Dos lugares investigados, 65% ofereceram bens de baixo valor monetário e baixa
qualidade nutricional7, como hambúrgueres, cachorro-quente, tapiocas
(Figura 3), doces em pacotes em
geral, sorvetes gordurosos, águas aromatizadas, refrigerantes, dentre outros. Entre os locais
específicos que visitamos e com características tradicionais na venda de comida
de rua estão aqueles que recebem eventos esportivos. Neste ambiente, escolhemos
a proximidade dos campos de futebol, onde encontramos o alto consumo de pizzas,
hambúrgueres e sanduíches em geral com refrigerantes. No que se
refere aos produtos de alta qualidade nutricional vendidos nas ruas, uma
periodicidade esporádica sazonal foi reconhecida nos eventos de venda. As feiras
itinerantes da cidade de São Paulo (feiras orgânicas, agroecológicas e
gastronômicas) não acontecem todos os dias. Congratulando-se com um público com
melhor renda, onde se oferecem frutas, legumes e verduras, refeições preparadas
com ingredientes especiais e diferenciados nutricionalmente, ocorrem em alguns
dias fixos na semana (Figura 4). Em lugares como esses, foram encontrados consumidores que
afirmaram realizar uma dieta mais saudável.

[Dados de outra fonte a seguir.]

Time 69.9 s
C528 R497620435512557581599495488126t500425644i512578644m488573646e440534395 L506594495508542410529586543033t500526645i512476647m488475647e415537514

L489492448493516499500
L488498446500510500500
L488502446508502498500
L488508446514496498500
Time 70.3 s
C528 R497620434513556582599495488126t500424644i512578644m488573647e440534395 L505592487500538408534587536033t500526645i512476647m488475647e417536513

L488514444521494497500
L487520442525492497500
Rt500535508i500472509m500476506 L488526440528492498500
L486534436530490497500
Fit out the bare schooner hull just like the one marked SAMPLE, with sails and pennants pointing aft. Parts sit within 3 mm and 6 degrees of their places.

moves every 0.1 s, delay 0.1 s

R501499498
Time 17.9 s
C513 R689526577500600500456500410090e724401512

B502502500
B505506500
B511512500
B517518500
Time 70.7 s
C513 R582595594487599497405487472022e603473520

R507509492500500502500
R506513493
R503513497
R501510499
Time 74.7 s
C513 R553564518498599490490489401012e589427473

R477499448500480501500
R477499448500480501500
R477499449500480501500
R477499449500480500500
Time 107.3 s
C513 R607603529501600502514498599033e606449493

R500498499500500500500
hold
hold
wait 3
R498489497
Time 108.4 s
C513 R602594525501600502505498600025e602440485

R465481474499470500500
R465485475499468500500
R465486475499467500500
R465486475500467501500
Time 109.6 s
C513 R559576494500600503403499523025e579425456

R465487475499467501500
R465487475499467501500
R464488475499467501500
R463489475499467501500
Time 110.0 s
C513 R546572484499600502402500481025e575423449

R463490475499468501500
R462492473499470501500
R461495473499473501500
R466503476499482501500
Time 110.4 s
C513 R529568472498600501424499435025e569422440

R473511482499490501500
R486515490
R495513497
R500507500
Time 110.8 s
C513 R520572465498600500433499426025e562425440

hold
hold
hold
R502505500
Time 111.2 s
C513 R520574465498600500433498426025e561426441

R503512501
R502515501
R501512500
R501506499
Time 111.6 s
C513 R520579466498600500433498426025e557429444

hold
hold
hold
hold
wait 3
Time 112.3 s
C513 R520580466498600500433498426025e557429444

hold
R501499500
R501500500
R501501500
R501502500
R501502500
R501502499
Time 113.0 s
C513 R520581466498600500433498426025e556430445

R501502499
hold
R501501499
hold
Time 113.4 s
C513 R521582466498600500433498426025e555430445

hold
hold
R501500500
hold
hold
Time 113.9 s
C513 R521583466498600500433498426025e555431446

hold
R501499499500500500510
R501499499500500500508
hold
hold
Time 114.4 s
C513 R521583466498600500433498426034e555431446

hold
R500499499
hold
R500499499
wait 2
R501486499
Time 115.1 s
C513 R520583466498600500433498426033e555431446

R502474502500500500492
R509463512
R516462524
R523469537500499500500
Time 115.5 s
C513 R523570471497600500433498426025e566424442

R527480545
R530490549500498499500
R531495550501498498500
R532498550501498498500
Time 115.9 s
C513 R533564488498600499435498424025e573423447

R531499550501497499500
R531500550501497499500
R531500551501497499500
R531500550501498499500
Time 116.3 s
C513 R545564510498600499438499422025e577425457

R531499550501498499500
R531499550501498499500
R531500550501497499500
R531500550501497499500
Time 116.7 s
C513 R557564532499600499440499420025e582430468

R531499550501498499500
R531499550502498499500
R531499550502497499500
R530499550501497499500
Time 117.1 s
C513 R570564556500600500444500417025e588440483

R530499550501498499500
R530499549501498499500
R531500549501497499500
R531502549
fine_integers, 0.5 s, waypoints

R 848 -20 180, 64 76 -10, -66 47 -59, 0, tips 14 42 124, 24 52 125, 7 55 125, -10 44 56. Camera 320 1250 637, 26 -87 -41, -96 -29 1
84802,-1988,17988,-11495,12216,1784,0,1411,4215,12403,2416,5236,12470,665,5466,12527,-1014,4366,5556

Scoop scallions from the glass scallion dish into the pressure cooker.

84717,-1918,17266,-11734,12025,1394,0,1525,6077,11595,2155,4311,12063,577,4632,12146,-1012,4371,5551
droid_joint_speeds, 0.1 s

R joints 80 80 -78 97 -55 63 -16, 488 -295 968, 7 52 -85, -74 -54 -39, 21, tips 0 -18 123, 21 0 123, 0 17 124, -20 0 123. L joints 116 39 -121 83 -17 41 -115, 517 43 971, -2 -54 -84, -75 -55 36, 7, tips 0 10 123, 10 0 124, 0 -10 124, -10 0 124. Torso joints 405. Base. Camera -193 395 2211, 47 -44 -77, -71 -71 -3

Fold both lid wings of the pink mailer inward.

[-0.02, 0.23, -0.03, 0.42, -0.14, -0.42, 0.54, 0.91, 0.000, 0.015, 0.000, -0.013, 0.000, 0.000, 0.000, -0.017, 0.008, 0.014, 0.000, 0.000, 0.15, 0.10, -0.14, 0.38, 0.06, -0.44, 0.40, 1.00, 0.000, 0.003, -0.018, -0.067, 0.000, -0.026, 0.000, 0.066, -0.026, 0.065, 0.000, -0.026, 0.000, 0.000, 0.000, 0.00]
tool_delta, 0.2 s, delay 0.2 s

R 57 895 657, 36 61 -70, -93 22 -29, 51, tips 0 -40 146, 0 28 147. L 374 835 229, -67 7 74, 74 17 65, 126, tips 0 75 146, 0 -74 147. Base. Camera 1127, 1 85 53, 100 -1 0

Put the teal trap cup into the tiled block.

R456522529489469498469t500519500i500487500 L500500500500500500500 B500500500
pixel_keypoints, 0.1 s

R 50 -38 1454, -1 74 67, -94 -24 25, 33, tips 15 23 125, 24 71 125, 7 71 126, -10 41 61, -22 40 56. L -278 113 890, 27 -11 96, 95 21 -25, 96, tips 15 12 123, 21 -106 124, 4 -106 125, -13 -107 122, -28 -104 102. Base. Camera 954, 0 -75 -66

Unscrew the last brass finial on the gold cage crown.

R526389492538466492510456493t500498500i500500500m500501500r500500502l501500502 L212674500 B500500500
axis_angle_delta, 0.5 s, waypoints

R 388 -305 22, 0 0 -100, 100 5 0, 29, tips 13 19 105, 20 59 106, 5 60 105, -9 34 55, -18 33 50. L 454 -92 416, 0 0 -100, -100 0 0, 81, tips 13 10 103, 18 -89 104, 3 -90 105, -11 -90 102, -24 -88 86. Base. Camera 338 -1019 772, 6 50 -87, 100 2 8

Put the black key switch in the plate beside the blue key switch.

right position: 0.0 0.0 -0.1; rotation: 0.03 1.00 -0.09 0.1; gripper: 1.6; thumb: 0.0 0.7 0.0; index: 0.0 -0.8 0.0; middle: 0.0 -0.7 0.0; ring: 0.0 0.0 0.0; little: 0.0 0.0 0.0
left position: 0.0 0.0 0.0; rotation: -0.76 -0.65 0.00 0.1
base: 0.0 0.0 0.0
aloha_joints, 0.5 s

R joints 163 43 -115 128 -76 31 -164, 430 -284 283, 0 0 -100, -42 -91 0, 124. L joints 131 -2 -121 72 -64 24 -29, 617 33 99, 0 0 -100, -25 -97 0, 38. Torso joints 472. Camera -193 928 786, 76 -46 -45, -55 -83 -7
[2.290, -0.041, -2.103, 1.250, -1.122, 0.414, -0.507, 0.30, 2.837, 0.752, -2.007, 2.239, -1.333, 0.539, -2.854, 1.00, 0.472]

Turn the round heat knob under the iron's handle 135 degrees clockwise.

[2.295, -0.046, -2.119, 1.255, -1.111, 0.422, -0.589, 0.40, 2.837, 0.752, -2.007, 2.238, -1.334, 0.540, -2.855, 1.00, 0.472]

Com melhores remunerações, eles
podem obter uma maior quantidade de frutas, legumes e verduras no dia a dia. De
forma positiva, em São Paulo, em relação aos produtos orgânicos, quase todos os
pontos de venda encontraram a certificação dos alimentos comercializados
(Figura 5). Desta forma, dos inquéritos realizados com os
consumidores nas ruas, foi apontado que apenas uma minoria (11% de frutas e 2%
de legumes e verduras) apresentou uma dieta ideal8 no dia anterior à
entrevista (Tabela 1). Assim, mais da metade dos inquiridos relatou gastar
mais de 40% de sua renda com alimentos (Tabela 2). A América Latina vive sob a interferência de um ciclo
de crise do capitalismo internacional. Nessa realidade, o pleno emprego foi
suplantado e o subemprego expandiu--se na economia. Projetos de economia
informal que são instalados em diferentes espaços urbanos (estradas, esquinas,
trens, metrôs, ônibus, entre outros pontos de alta circulação de pessoas) se
caracterizam por pequenos investimentos e mão de obra intensiva. Com pequenas
quantidades de vendedores de produtos (migrantes e imigrantes principalmen-te),
procuram adquirir o suficiente para sustentar suas famílias. No que diz respeito aos consumidores, duas
características principais foram identificadas no perfil dos entrevistados: são
principalmente trabalhadores de baixa renda e que fazem grandes viagens diárias
entre suas casas e o trabalho. Portanto, eles fazem algumas de suas refeições
em pontos de comida nas ruas. ____________________________ 1O
circuito inferior da economia remete às atividades rudimentares vigentes na
economia que fazem uso intensivo de mão de obra (com baixo nível tecnológico),
baixa capitalização e sem estrutura organizacional legitimada (planejamento
financeiro e logístico, por exemplo). 2FOOD
AND AGRICULTURE ORGANIZATION OF THE UNITED NATIONS - FAO. Informe del Seminario-Taller Latinoamericano sobre control de alimentos
que se venden en las Calles. Chile: FAO/OPS, 1994. (RLAC/94/07/NUT-57). 3Definiram-se,
nessas diferentes regiões da capital paulista, pontos de alta circulação de
pessoas como terminais de ônibus, estações de metrô, praças públicas, feiras
livres (tradicionais e orgânicas), praças públicas, universidades, hospitais e
eventos esportivos (estádios de futebol). 4MINISTÉRIO DA SAÚDE.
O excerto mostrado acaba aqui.